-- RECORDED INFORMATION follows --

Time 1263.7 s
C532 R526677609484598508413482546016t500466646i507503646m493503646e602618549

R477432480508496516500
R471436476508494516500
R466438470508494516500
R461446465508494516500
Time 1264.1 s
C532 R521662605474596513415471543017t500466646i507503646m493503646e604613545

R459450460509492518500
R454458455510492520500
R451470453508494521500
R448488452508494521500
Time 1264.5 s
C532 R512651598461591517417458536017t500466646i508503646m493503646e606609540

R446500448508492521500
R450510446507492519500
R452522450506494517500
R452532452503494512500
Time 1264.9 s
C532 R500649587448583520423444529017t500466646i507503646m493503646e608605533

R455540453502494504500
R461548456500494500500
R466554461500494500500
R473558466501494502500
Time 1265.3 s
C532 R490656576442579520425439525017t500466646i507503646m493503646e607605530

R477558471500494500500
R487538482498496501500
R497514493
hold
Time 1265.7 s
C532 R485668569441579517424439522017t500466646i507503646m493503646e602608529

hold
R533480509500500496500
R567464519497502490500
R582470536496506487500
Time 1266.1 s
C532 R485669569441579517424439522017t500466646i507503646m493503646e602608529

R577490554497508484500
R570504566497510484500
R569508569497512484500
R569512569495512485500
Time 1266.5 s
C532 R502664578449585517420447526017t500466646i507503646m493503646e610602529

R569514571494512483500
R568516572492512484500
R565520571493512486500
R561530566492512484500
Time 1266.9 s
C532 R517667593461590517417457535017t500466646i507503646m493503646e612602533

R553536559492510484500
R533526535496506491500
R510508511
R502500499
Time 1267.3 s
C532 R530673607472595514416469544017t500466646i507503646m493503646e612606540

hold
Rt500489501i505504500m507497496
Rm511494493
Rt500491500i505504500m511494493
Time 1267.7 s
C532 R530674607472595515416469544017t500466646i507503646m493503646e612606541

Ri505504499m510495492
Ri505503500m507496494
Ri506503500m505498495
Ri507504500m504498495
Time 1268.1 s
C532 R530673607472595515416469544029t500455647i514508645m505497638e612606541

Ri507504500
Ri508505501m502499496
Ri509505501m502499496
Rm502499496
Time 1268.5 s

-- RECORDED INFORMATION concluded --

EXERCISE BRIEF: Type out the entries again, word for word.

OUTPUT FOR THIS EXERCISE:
Time 1263.7 s
C532 R526677609484598508413482546016t500466646i507503646m493503646e602618549

R477432480508496516500
R471436476508494516500
R466438470508494516500
R461446465508494516500
Time 1264.1 s
C532 R521662605474596513415471543017t500466646i507503646m493503646e604613545

R459450460509492518500
R454458455510492520500
R451470453508494521500
R448488452508494521500
Time 1264.5 s
C532 R512651598461591517417458536017t500466646i508503646m493503646e606609540

R446500448508492521500
R450510446507492519500
R452522450506494517500
R452532452503494512500
Time 1264.9 s
C532 R500649587448583520423444529017t500466646i507503646m493503646e608605533

R455540453502494504500
R461548456500494500500
R466554461500494500500
R473558466501494502500
Time 1265.3 s
C532 R490656576442579520425439525017t500466646i507503646m493503646e607605530

R477558471500494500500
R487538482498496501500
R497514493
hold
Time 1265.7 s
C532 R485668569441579517424439522017t500466646i507503646m493503646e602608529

hold
R533480509500500496500
R567464519497502490500
R582470536496506487500
Time 1266.1 s
C532 R485669569441579517424439522017t500466646i507503646m493503646e602608529

R577490554497508484500
R570504566497510484500
R569508569497512484500
R569512569495512485500
Time 1266.5 s
C532 R502664578449585517420447526017t500466646i507503646m493503646e610602529

R569514571494512483500
R568516572492512484500
R565520571493512486500
R561530566492512484500
Time 1266.9 s
C532 R517667593461590517417457535017t500466646i507503646m493503646e612602533

R553536559492510484500
R533526535496506491500
R510508511
R502500499
Time 1267.3 s
C532 R530673607472595514416469544017t500466646i507503646m493503646e612606540

hold
Rt500489501i505504500m507497496
Rm511494493
Rt500491500i505504500m511494493
Time 1267.7 s
C532 R530674607472595515416469544017t500466646i507503646m493503646e612606541

Ri505504499m510495492
Ri505503500m507496494
Ri506503500m505498495
Ri507504500m504498495
Time 1268.1 s
C532 R530673607472595515416469544029t500455647i514508645m505497638e612606541

Ri507504500
Ri508505501m502499496
Ri509505501m502499496
Rm502499496
Time 1268.5 s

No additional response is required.